An appreciation of the history of vascular and endovascular neurosurgery requires a journey that starts far from the modern age, in the ancient past. Undeniable traces can be uncovered more than 2700 years before Christ, when the first description of an arterial aneurysm was made. From that moment on, neurosurgery matured through the millennia toward a discipline which, during the last century, has seen tremendous advancements.
This particular history is scattered with both anecdotal and fascinating events, which led the first neurosurgeons to develop increasingly complex techniques, and also to take risks and, not uncommonly, to make hazardous choices. Passing through the era of pure extravascular extracranial approaches, vascular neurosurgery evolved toward ever less invasive procedures making its way through the intracranial and finally into the endovascular space.
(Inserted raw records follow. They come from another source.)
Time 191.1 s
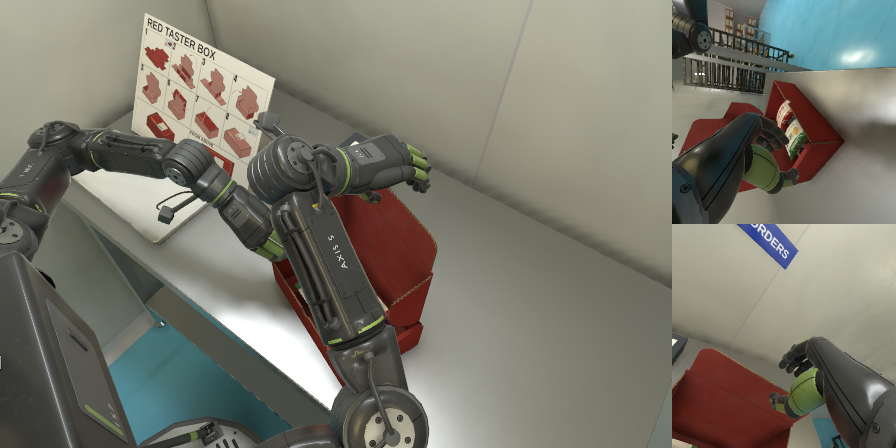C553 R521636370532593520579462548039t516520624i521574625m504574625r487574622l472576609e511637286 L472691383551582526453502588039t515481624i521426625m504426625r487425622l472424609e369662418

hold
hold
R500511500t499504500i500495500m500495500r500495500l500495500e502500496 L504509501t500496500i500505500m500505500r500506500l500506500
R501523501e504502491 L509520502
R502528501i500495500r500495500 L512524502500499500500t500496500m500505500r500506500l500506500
We symbolically fixed the year in which modern endovascular neurosurgery was born as 1927: this was the year in which a Portuguese professor of neurology, Egas Moniz, performed the first cerebral angiography marking the beginning of the endovascular era.
As the product of different disciplines, endovascular neurosurgery matured thanks to the efforts of pioneers from different domains in medical sciences. Initially, endovascular intracranial navigation was exclusively guided by blood flow; subsequently, magnetically guided devices, among others, made their appearance and were followed by the modern micro-catheters equipped with guide-wires which finally allowed arterial bifurcations to be negotiated. An undeniable contribution was provided by Serbinenko, the father of the detachable balloon embolization technique. Nevertheless, when an Italian neurosurgeon, Guido Guglielmi, presented his endovascular detachable coil embolization system in 1991, everything changed and endovascular neurosurgery was endowed with new perspectives.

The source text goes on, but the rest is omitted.